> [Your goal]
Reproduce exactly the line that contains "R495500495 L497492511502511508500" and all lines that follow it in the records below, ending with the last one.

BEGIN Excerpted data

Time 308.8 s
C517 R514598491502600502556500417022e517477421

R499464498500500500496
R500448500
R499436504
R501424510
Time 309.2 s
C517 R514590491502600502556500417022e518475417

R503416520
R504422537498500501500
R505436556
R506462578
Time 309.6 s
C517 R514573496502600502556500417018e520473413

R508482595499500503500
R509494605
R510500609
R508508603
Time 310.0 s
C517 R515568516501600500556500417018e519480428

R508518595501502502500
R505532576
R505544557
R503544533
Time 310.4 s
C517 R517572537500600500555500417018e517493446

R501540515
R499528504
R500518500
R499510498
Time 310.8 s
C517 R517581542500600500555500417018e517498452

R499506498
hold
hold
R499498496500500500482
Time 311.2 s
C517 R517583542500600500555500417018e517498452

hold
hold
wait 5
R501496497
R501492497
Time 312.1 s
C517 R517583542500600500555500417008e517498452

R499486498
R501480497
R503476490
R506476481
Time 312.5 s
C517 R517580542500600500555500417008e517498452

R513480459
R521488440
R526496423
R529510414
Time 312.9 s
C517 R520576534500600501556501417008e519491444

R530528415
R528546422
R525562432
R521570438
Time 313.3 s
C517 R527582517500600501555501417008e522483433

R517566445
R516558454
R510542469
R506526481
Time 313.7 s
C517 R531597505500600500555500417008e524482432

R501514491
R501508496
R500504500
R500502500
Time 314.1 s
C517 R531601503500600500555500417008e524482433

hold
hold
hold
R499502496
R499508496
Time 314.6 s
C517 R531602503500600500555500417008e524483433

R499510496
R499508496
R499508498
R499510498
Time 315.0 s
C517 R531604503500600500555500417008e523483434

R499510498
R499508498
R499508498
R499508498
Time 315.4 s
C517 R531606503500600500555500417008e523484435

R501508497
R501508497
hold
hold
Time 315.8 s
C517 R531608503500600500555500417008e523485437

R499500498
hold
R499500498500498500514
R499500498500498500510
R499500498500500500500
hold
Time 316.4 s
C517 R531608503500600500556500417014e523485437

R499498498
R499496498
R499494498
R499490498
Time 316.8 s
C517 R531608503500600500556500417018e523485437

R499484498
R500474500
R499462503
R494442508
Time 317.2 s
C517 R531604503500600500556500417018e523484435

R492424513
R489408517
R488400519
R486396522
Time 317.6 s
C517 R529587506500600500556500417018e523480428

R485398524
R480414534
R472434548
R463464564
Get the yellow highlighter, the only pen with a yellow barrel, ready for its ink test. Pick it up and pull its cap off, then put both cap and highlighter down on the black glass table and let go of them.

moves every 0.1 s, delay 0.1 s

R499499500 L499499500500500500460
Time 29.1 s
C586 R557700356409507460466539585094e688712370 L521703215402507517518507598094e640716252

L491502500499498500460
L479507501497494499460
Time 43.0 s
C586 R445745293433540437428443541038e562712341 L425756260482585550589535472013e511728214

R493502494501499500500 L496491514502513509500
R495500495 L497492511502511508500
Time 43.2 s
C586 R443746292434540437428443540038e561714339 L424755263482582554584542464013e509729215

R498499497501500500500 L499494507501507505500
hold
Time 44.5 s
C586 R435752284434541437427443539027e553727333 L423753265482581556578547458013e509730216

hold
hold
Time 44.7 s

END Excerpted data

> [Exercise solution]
R495500495 L497492511502511508500
Time 43.2 s
C586 R443746292434540437428443540038e561714339 L424755263482582554584542464013e509729215

R498499497501500500500 L499494507501507505500
hold
Time 44.5 s
C586 R435752284434541437427443539027e553727333 L423753265482581556578547458013e509730216

hold
hold
Time 44.7 s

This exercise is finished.